While the US and England enjoy a close relationship, there are significant variations in their employment laws when it comes to family leave rights, drug testing and many other issues.
In a recent XpertHR webinar, Nicole Truso and Emma Vennesson employment law attorneys with Faegre Baker Daniels based in the US and England respectively, spoke of requirements spanning the entire employment lifecycle when managing a workforce in both countries.
Below are six key employment law differences Truso and Vennesson addressed during the webinar:
1. Drug Testing
Vennesson noted that drug testing of employees is highly unusual in England. It typically only occurs when the job entails a health and safety risk, such as for employees who need to operate vehicles as part of their job. Drug testing is more common in the US. But Truso explained that drug testing is governed by state law, with many states imposing restrictions, such as by limiting the circumstances in which an employee can be tested, requiring employers to create a written drug testing policy, and/or giving applicants or employees the opportunity to retest the sample.
2. Employment Contracts
Unlike the US where most employees are at-will, most employees in England have a written employment contract with certain minimum terms, including those relating to salary, place of work, holiday and notice.
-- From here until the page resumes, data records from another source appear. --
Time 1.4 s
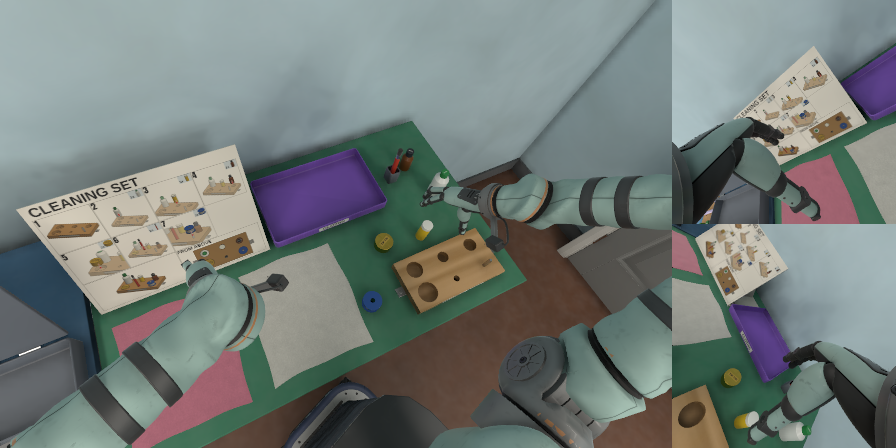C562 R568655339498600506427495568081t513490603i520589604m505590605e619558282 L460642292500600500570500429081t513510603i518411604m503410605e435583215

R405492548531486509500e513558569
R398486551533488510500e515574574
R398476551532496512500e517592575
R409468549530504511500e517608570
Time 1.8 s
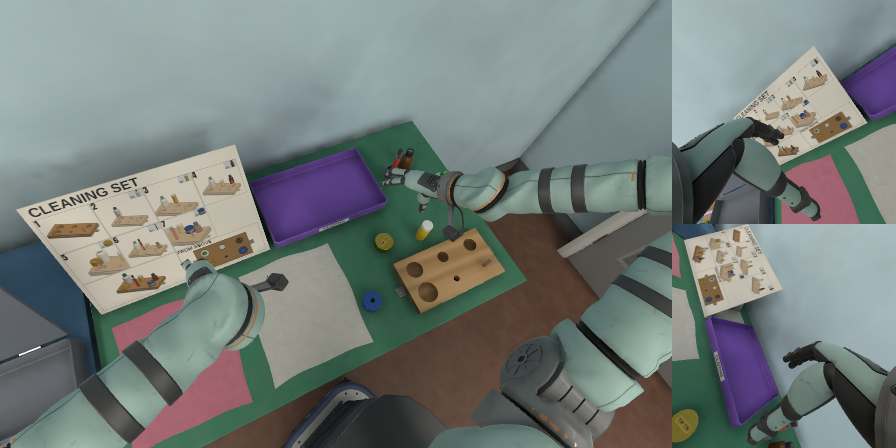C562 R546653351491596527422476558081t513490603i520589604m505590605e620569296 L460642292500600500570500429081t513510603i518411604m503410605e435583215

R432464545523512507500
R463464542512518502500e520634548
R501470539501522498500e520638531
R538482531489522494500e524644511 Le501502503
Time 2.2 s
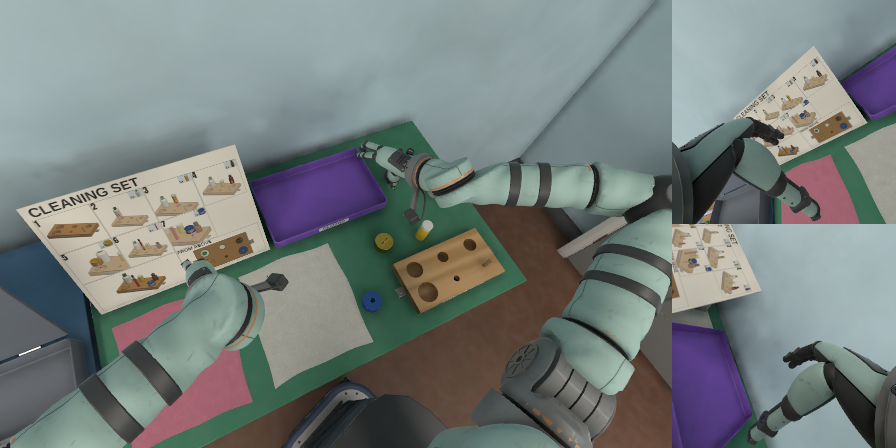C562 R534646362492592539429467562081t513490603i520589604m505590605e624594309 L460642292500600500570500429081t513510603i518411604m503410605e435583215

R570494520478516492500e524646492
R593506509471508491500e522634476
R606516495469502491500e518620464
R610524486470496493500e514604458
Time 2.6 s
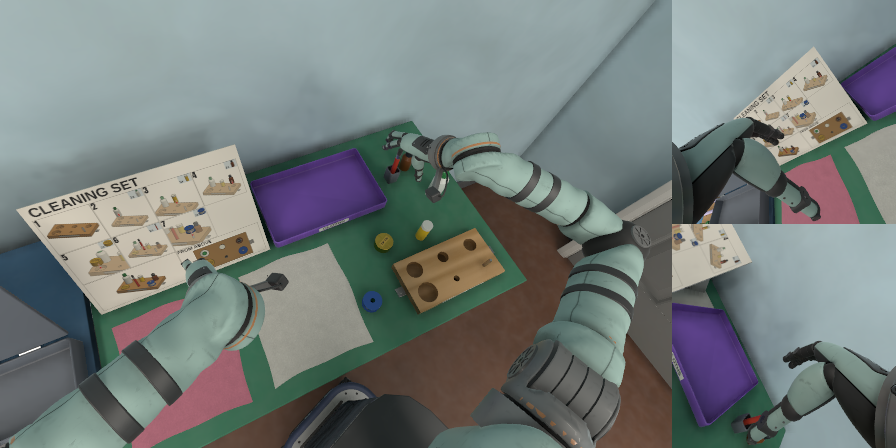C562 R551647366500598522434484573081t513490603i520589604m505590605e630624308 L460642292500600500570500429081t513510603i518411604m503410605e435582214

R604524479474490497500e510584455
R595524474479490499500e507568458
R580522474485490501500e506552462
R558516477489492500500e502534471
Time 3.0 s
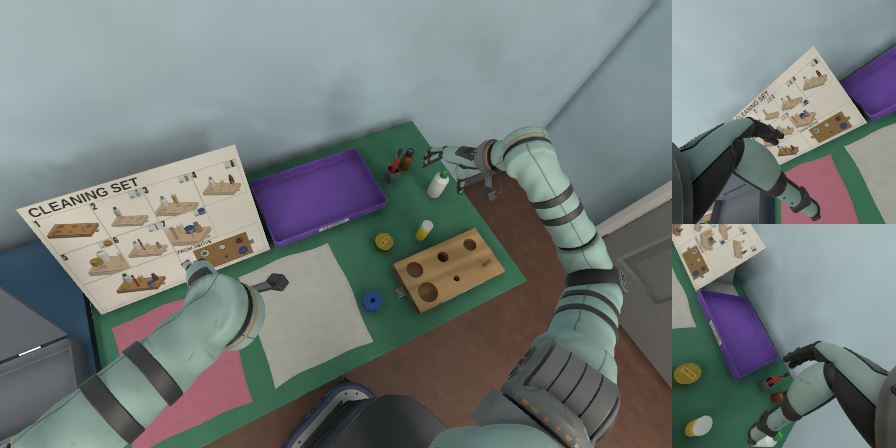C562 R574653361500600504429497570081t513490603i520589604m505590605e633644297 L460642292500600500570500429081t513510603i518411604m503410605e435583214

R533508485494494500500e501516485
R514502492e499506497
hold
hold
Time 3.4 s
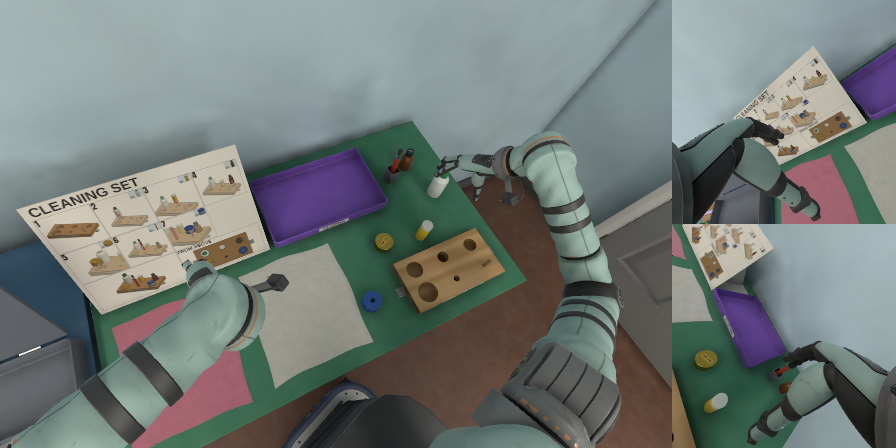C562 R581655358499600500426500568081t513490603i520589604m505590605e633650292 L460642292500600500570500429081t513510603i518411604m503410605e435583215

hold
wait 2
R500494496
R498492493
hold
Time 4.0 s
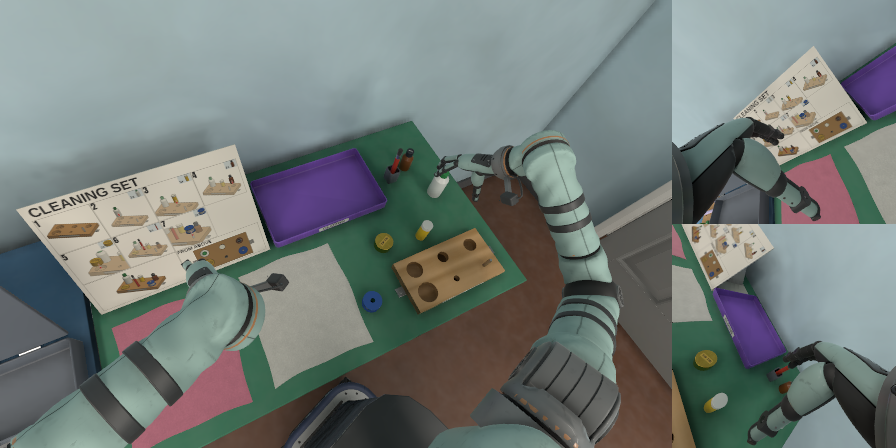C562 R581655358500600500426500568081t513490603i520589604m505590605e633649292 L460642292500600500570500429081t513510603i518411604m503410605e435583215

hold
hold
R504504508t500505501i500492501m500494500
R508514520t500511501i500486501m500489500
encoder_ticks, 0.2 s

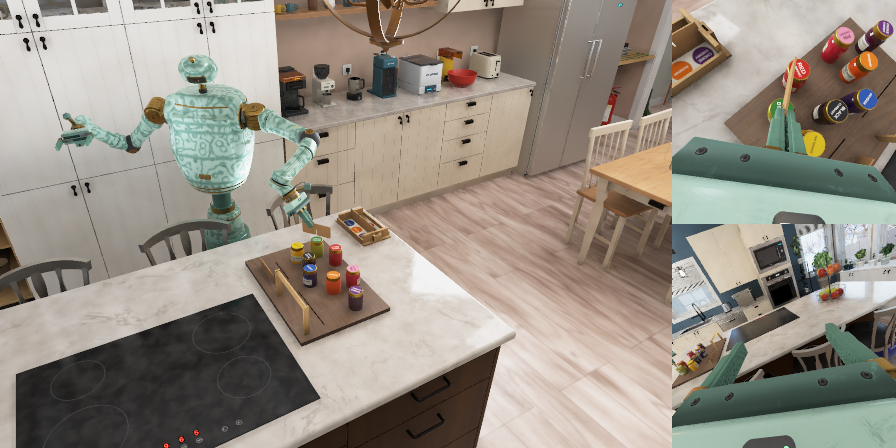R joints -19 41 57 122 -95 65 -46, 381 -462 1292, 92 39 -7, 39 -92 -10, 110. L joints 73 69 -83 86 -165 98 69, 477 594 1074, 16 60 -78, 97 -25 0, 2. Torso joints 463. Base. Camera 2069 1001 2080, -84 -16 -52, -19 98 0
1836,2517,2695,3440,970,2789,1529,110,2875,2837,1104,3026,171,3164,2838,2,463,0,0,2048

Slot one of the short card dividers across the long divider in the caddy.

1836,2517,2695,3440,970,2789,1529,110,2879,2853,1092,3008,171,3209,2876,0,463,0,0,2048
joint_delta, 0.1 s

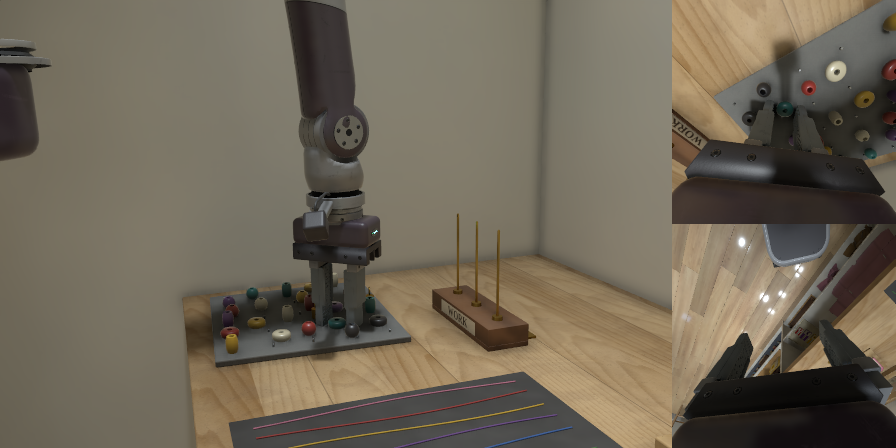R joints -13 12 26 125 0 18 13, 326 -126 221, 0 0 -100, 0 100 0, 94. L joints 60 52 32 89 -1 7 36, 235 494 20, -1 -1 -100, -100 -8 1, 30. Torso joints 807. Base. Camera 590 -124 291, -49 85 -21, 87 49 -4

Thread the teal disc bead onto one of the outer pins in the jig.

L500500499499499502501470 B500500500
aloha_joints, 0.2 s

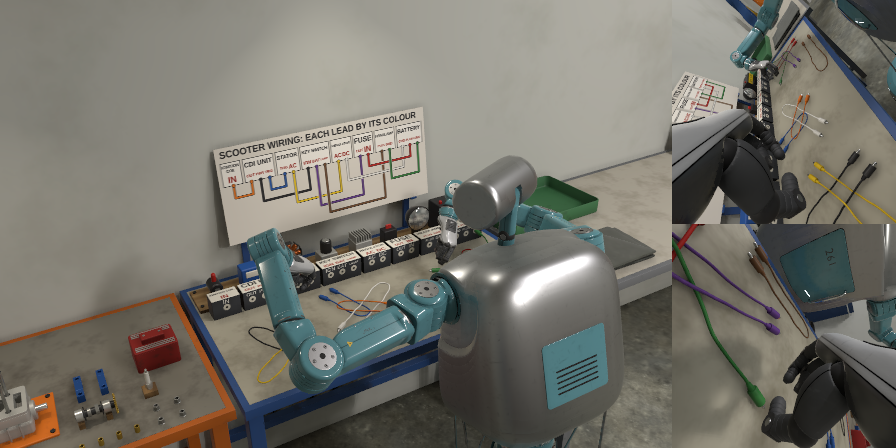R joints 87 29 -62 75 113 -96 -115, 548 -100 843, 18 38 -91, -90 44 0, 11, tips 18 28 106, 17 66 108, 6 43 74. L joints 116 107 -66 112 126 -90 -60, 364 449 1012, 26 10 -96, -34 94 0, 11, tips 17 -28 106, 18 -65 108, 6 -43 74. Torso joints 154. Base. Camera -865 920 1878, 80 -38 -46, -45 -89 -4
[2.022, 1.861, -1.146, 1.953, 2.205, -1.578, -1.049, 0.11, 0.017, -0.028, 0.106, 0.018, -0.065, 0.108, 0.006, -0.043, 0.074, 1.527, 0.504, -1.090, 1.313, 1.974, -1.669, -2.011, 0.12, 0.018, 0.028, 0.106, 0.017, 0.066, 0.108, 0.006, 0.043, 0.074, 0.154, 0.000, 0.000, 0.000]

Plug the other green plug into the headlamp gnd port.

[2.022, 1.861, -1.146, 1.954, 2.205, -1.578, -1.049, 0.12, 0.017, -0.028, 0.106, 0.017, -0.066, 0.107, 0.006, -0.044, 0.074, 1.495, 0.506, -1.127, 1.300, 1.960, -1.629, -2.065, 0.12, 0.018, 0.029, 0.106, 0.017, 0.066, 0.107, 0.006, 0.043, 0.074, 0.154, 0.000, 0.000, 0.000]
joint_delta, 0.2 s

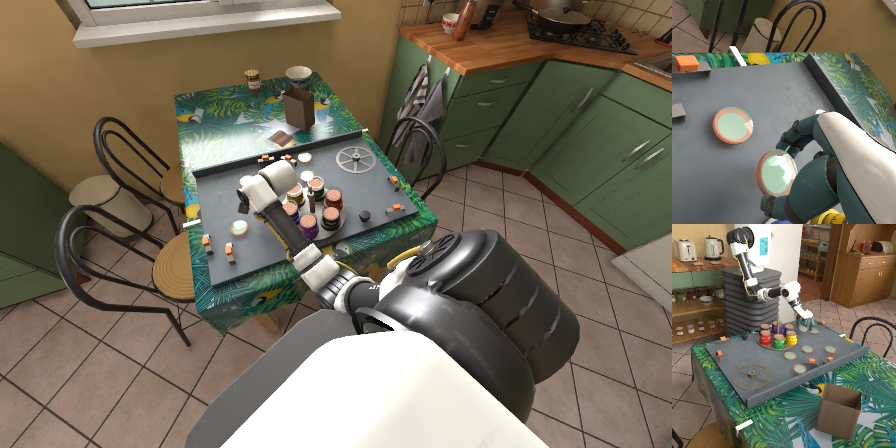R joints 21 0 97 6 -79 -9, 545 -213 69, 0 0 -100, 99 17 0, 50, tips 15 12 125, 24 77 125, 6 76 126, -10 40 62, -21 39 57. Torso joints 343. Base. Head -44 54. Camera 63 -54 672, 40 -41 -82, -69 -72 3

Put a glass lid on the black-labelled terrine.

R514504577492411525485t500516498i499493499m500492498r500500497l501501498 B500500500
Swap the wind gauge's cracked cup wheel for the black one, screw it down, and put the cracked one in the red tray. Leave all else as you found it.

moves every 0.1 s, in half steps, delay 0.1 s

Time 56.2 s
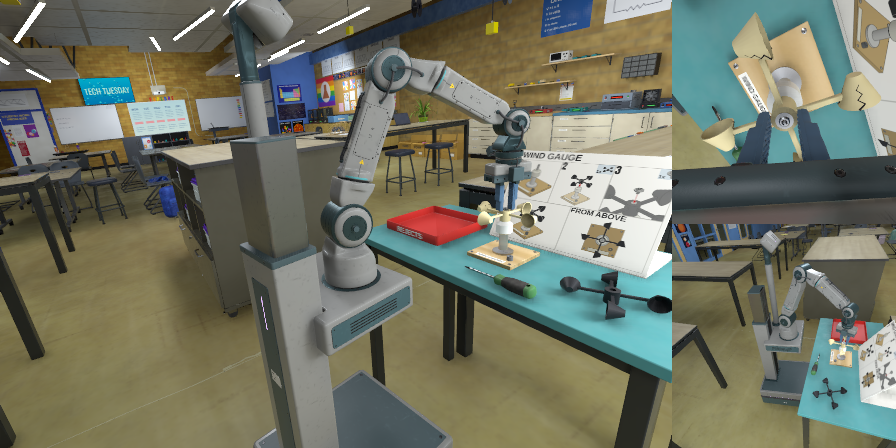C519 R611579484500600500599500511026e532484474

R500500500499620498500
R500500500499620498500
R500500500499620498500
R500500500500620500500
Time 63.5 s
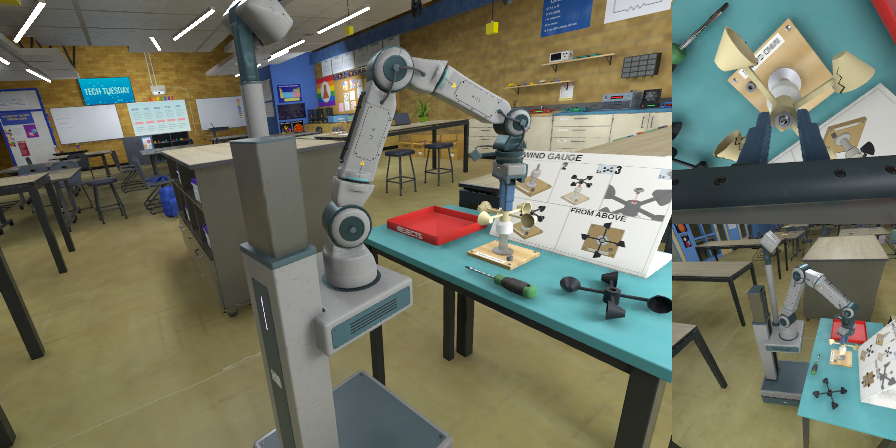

Typically, only upper-level management or executives in the US have employment contracts containing certain rights, such as severance or benefits.
3. Post-Termination Covenants
In both countries a post-termination covenant will be enforceable only if it protects a legitimate business interest. However, the enforceable duration of a post-termination covenant differs. In England, a confidentiality agreement cannot be longer than 12 months and generally anything longer than six months for a noncompete agreement will not be enforced.
In the US, the enforceable duration of a restrictive covenant is governed by state law and the enforceable term of a noncompete may be as long as two years. However, Truso warned that the length depends on the protectable interests of the business and what is allowed under state law.
4. Employee Entitlements
The US and England could not be more different when it comes to employee entitlements. In England, employees are entitled to the following benefits:
- 28 days’ vacation (bank holidays may be included within this entitlement);
- Up to 28 weeks of sick pay; and
- Up to 52 weeks of maternity leave regardless of the length of service.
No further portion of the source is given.